Posted by allzermalmer on July 28, 2013

Language

(I) Symbols: Ø = contradiction, → = conditional, and [] = Modal Operator
(II) Variables: p, q, r, p’, q’, r’. (Variables lower case)

Well Formed Formula for Language

(i) Ø and any variable is a modal sentence.
(ii) If A is a modal sentence, then []A is a modal sentence.
(iii) If A is a modal sentence and B is a modal sentence, then A implies B (A→B) is a modal sentence.

* A, B, and C are modal sentences, i.e. upper case letters are modal sentences. These upper case letters are “variables as well”. They represent the lower case variables in conjunction with contradiction, conditional, or modal operator.

So A may possibly stand for p, or q, or r. It may also possibly stand for a compound of variables and symbols. So A may stand for q, or A may stand for p→Ø, and etc.

Negation (~) = A→Ø
Conjunction (&) = ~(A→B)
Disjunction (v) = ~A→B
Biconditional (↔) = (A→B) & (B→A)

Because Ø indicates contradiction, Ø is always false. But by the truth table of material implication, A → Ø is true if and only if either A is false or Ø is true. But Ø can’t be true. So A → Ø is true if and only if A is false.

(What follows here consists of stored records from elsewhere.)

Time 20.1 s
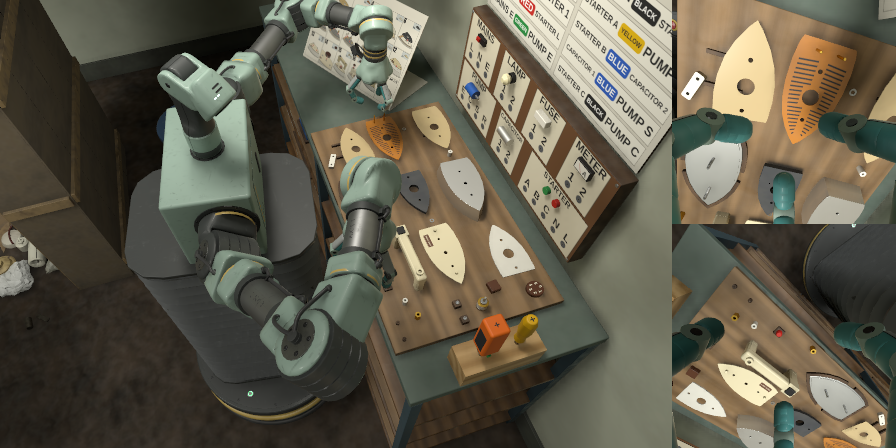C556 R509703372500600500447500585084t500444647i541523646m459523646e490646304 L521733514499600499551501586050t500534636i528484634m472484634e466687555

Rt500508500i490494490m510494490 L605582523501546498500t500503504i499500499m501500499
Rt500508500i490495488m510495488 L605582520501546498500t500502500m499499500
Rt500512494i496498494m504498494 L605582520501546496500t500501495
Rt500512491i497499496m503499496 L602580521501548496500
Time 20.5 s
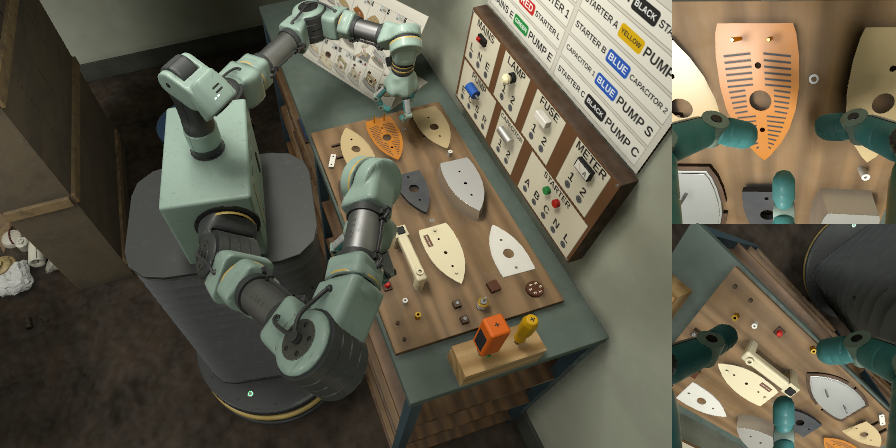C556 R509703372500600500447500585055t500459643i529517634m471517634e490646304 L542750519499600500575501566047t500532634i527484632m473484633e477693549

This symbol ∞ will stand for something being proved.

(1) Hypothesis (HY) : A new hypothesis may be added to a proof anytime, but the hypothesis begins a new sub-proof.

(2) Modus Ponens (MP) : If A implies B and A, then B must lie in exactly the same sub-proof.

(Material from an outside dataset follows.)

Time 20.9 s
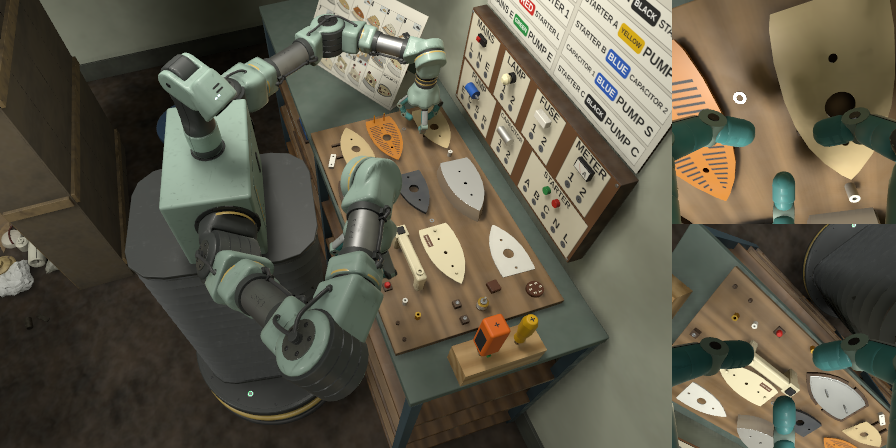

(3) Conditional Proof (CP): When proof of B is derived from the hypothesis A, it follows that A implies B, where A implies B lies outside hypothesis A.

(4) Double Negation (DN): Removal of double negation ~~A & A lie in the same same sub-proof.

(5) Reiteration (R): Sentence A may be copied into a new sub-proof.

Proof of Modus Tollens: Given the conditional claim that the consequent is true if the antecedent is true, and given that the consequent is false, we can infer that the antecedent is also false.

(If p implies q & ~q, then necessarily true that ~p)

Premise (1) p implies q (Hypothesis)
Premise (2) ~q (Hypothesis)
(3) q implies Ø ((2) and of Definition ~)
(4) p (Hypothesis)
(5) p implies q (Reiteration of (1))
(6) q (Modus Ponens by (4) and (5))
(7) q implies Ø (Reiteration of (3))
(8) Ø (Modus Ponens by (6) and (7))
(9) p implies Ø ( Conditional Proof by  (5) through (8))
Conclusion (10) ~p ((9) and Definition of ~)

Shortened version, with some steps omitted, would go as follows.

P (1) p implies q
P (2) ~q
(3) q implies Ø ((2) and Definition of ~)
(4) p (Hypothesis)
(5) q (Modus Ponens by (1) and (4))
(6) Ø (Modus Ponens by (3) and (5))
(7) p implies Ø (Conditional Proof by (3) through (6))
C (8)  ~p ((7) and Definition ~)

Here is an even shorter proof of Modus Tollens, and it only requires the rule of inference of Hypothetical Syllogism:

(1) p implies q (Hypothesis)
(2) q implies Ø (Hypothesis)
(3) p implies Ø (Hypothetical Syllogism by (1) and (2))
(4) ~p (Reiteration of (3) by Definition of ~)

So we have proved that If p implies q and ~q, then ~p is necessarily true.